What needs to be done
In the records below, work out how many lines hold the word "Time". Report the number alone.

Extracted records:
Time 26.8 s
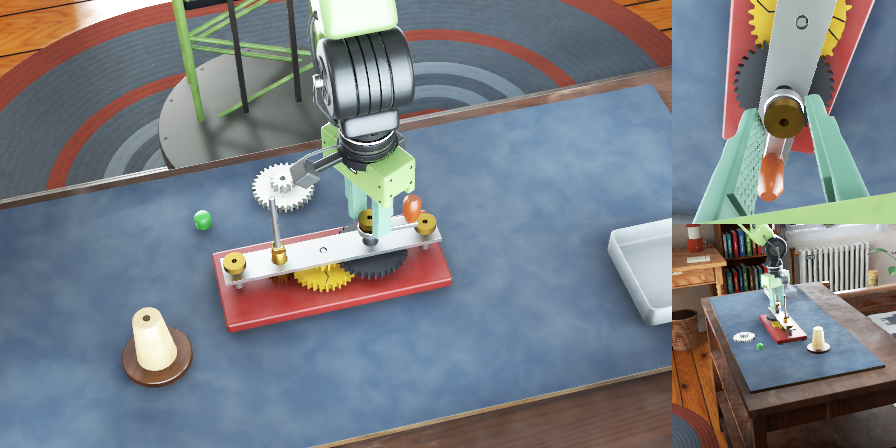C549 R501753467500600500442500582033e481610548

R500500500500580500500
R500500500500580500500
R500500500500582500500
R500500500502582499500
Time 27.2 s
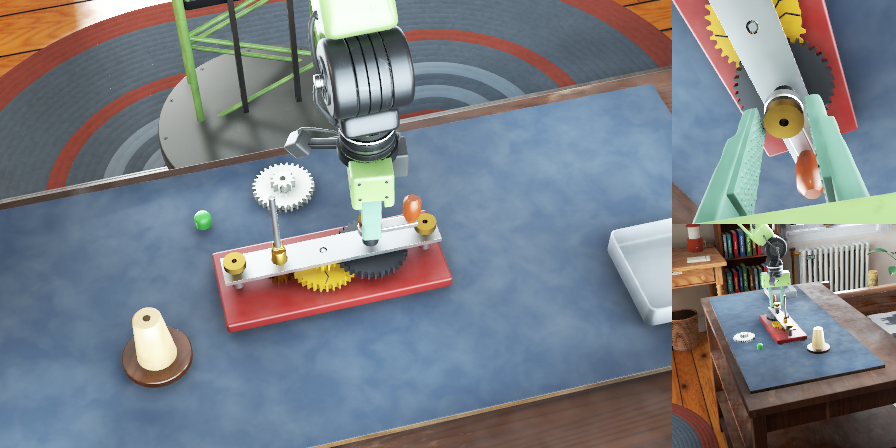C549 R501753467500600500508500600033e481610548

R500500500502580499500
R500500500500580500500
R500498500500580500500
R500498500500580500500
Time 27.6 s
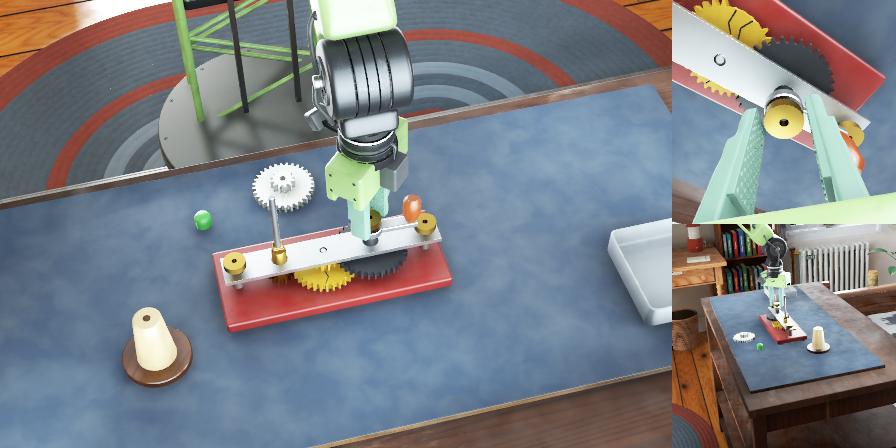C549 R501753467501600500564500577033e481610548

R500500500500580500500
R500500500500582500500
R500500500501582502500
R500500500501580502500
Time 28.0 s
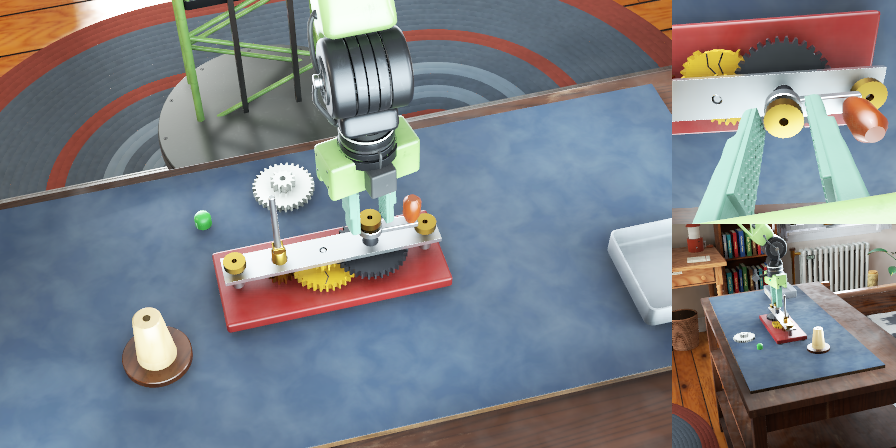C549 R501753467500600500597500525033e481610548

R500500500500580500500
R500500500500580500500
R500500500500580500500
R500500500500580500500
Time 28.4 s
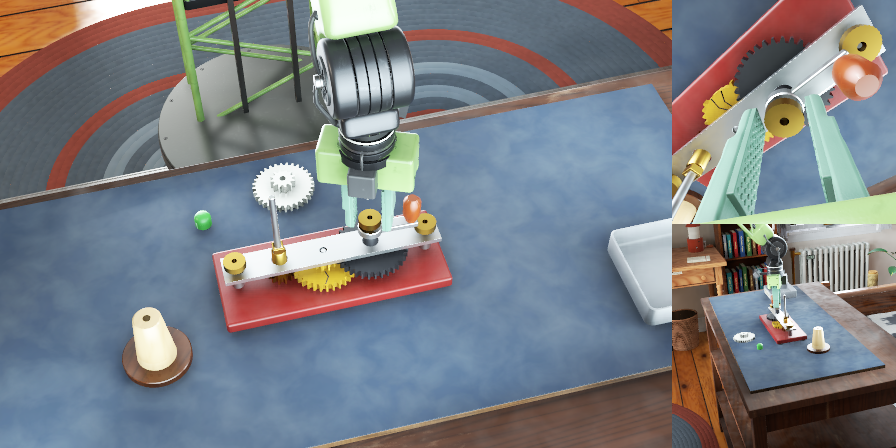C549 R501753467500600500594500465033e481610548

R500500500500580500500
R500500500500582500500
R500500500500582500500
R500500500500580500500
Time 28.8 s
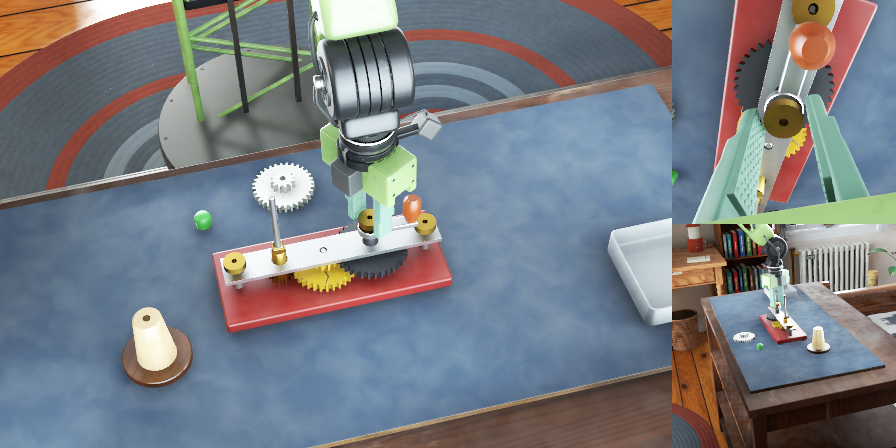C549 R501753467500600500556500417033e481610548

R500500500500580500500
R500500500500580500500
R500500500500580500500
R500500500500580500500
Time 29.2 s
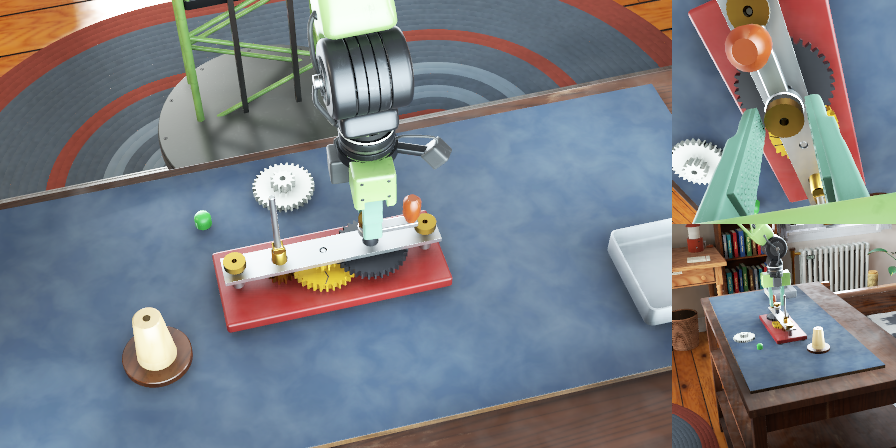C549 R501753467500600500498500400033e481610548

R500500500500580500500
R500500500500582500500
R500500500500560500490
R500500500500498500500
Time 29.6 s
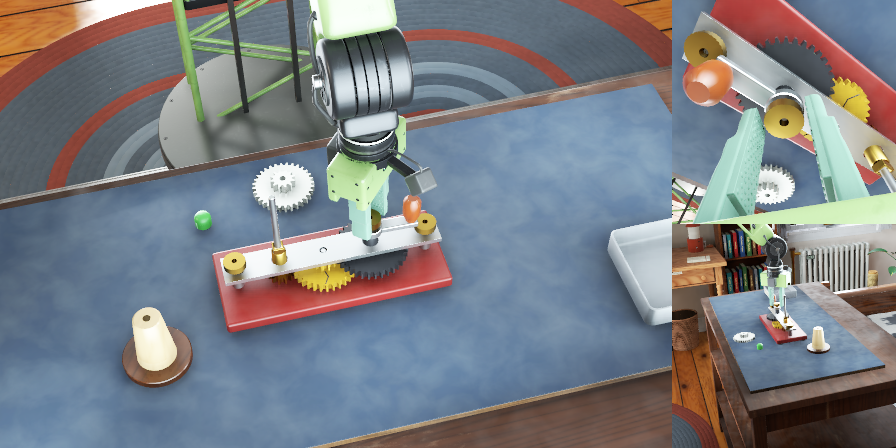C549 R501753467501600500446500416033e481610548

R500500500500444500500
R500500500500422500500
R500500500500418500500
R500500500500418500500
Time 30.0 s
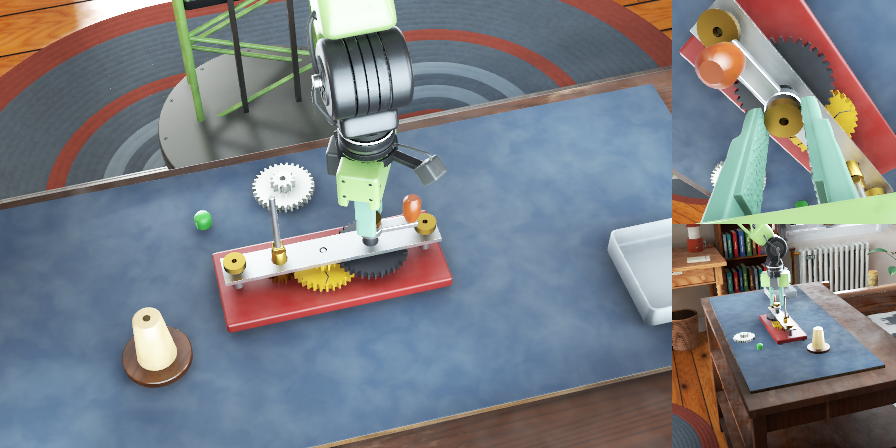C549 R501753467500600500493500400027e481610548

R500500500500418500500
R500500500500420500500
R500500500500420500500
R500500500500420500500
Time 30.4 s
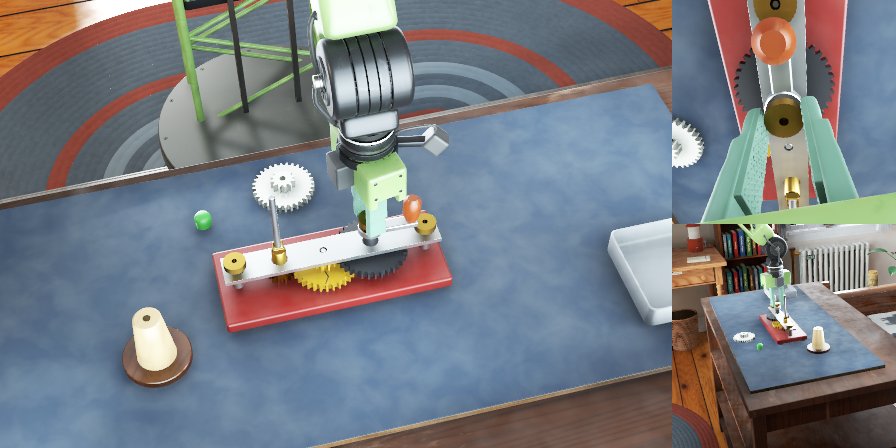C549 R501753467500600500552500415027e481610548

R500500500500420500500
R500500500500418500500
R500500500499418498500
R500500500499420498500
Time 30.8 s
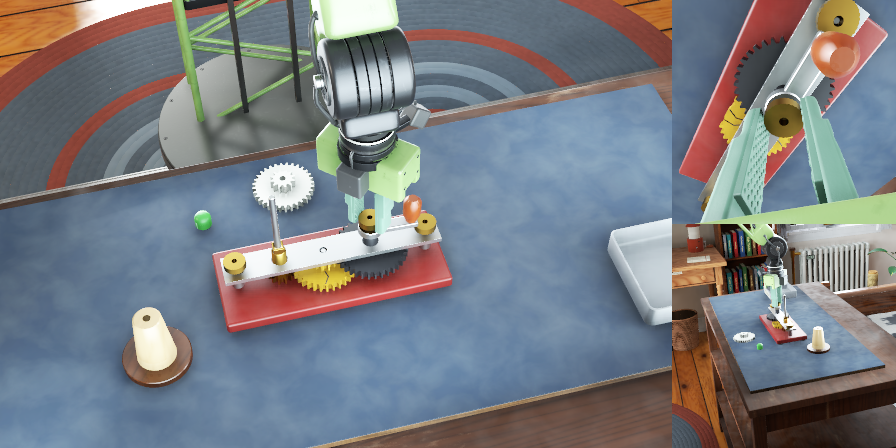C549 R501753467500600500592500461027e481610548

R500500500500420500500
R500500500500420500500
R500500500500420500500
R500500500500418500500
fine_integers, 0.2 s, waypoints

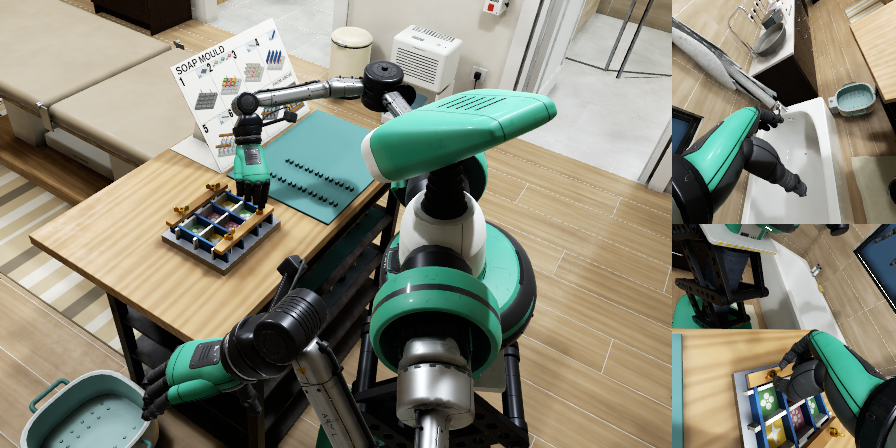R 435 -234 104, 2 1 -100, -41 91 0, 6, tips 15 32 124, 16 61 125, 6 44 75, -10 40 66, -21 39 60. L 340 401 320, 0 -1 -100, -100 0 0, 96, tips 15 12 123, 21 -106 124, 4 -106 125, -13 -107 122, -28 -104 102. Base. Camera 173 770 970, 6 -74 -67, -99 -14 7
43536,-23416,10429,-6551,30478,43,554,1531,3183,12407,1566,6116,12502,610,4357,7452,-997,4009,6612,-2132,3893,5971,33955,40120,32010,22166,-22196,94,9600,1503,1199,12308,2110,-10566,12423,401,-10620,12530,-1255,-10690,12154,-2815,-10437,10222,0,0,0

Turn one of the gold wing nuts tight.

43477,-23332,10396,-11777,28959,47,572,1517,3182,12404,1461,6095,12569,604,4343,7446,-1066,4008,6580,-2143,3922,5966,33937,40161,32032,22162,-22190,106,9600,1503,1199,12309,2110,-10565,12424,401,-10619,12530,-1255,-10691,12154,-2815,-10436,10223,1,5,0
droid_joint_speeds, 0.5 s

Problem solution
11